OpenSync unleashed a slew of announcements including this – perhaps the most important: The OpenSync framework now includes support for Linux SDN. The Linux networking bridge is one of the world’s most widely supported network software stacks, which means the move will extend the reach of the OpenSync open-source framework to 100% of new or recent intelligent home devices, says Sandeep Rai, VP of Software at OpenSync.
“The Linux networking bridge is widely used and adopted by consumer premises equipment makers, service providers, and software developers. It is used to create, launch, and manage consumer services from the Cloud.
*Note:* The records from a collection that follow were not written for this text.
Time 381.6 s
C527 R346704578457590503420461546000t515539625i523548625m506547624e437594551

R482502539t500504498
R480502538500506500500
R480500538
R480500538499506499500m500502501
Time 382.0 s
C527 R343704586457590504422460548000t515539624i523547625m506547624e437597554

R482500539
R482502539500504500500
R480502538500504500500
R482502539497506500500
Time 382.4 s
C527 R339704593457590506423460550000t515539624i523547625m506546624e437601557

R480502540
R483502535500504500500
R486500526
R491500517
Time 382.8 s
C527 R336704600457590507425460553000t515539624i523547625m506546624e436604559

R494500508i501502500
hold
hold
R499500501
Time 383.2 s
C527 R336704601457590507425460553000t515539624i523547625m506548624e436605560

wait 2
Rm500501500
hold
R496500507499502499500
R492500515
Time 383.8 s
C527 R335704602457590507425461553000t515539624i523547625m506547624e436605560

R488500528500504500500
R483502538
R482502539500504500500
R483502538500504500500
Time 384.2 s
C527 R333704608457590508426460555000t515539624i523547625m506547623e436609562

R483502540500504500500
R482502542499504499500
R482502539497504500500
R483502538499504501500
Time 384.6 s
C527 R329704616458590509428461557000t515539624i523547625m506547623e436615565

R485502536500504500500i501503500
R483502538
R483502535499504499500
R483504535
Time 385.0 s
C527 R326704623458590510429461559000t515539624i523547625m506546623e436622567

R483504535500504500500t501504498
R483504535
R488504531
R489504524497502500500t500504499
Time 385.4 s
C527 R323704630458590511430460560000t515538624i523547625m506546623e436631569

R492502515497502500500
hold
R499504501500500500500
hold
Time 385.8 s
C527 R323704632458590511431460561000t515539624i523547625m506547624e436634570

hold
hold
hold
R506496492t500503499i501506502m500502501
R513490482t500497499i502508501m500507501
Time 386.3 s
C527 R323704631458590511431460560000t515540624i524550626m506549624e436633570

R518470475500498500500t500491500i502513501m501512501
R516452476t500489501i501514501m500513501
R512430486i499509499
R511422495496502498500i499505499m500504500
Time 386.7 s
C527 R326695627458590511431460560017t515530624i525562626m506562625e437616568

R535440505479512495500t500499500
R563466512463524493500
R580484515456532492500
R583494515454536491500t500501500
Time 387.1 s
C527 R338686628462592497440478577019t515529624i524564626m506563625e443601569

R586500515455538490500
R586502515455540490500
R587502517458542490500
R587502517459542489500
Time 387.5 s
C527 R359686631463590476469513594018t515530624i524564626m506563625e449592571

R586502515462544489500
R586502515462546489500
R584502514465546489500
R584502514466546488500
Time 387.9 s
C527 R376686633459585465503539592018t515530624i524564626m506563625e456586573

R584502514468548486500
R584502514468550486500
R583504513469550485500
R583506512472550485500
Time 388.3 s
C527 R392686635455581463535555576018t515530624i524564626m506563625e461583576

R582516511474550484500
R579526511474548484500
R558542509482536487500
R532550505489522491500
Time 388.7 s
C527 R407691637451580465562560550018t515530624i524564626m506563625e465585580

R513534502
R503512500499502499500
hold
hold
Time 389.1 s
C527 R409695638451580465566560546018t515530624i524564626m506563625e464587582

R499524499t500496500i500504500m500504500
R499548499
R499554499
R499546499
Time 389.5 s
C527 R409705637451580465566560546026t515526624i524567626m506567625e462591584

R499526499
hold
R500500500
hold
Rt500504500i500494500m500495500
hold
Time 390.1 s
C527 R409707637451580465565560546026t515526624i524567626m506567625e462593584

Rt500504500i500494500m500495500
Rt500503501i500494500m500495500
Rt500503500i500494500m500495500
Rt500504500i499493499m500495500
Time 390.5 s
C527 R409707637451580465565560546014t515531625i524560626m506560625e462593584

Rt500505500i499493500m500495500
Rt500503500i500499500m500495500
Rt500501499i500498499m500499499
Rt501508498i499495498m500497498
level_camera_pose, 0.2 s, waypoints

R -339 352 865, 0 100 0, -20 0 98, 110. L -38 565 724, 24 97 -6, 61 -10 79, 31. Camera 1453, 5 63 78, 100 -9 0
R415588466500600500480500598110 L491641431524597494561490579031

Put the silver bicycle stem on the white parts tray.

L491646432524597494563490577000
We’re delighted to announce that with Linux SDN support, we now have a solution that covers 100% of the market for new or newer CPEs,” Sandeep Rai says.
Until now OpenSync has relied on Open vSwitch (OVS) to provide Cloud-programmable SDN functionality. The issue has been that converting from the Linux bridge to OVS can require additional development effort. All of this is now no longer needed, Sandeep Rai says.
“The new Linux SDN feature of OpenSync reduces the complexity and effort required during integration, leading to easier and broader adoption. The Linux SDN feature can now be used with the Linux network bridge. Meanwhile, support for OVS will continue thus providing developers with an option to choose the one that suits individual OEM or service provider needs,” says Sandeep Rai.
Linux SDN support will be available soon as part of the OpenSync 5 pre-release. OpenSync 5 general availability is slated for September this year, the organization says.